Inflation rate data referenced: https://www.usinflationcalculator.com/
Important Notes: Consult a qualified financial planner or accountant regarding tax-law and other financial issues pertinent to buying, owning, refinancing, renting or selling a home. Tax law is subject to change, and representations regarding tax law must be confirmed with a qualified professional as applicable to your specific circumstances. Renting out your home may affect the
$250,000/$500,000 exclusion on capital gains taxes. Real estate agents are not qualified to advise on legal and tax matters.

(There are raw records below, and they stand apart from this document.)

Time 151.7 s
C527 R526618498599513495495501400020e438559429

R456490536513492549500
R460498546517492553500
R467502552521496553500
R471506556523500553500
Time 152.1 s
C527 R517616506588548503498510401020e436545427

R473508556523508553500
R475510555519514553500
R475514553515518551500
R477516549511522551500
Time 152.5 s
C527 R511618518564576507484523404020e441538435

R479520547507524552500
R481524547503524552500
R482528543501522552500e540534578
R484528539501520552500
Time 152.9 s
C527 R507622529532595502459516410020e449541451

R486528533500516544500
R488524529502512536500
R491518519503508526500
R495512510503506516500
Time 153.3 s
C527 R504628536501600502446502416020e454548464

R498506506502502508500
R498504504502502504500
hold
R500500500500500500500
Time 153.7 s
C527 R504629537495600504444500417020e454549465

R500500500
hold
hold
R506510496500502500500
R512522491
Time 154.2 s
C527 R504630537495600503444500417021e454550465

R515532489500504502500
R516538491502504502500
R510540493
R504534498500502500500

Home prices can flatten or decline as well as increase, and different regions, market segments and property types have historically experienced wide variations in appreciation. Every financial investment is subject to risks. Real estate markets can be affected, positively or negatively, by a wide range of ever-changing economic, political, social, demographic and environmental factors. As with any investment, the timing of one’s purchase and sale affects the financial calculation: Markets typically move in cycles, and though, over the longer term, these cycles have generally, historically, moved in the direction of increasing home values, if one is forced to sell during a market recession, it will negatively affect investment returns. Past performance is not a guarantee of future results. Data from sources deemed reliable, but may contain errors and subject to revision. All numbers should be considered approximate, and confirmed independently according to one’s specific circumstances. Compass is a real estate broker licensed by the states in which it practices.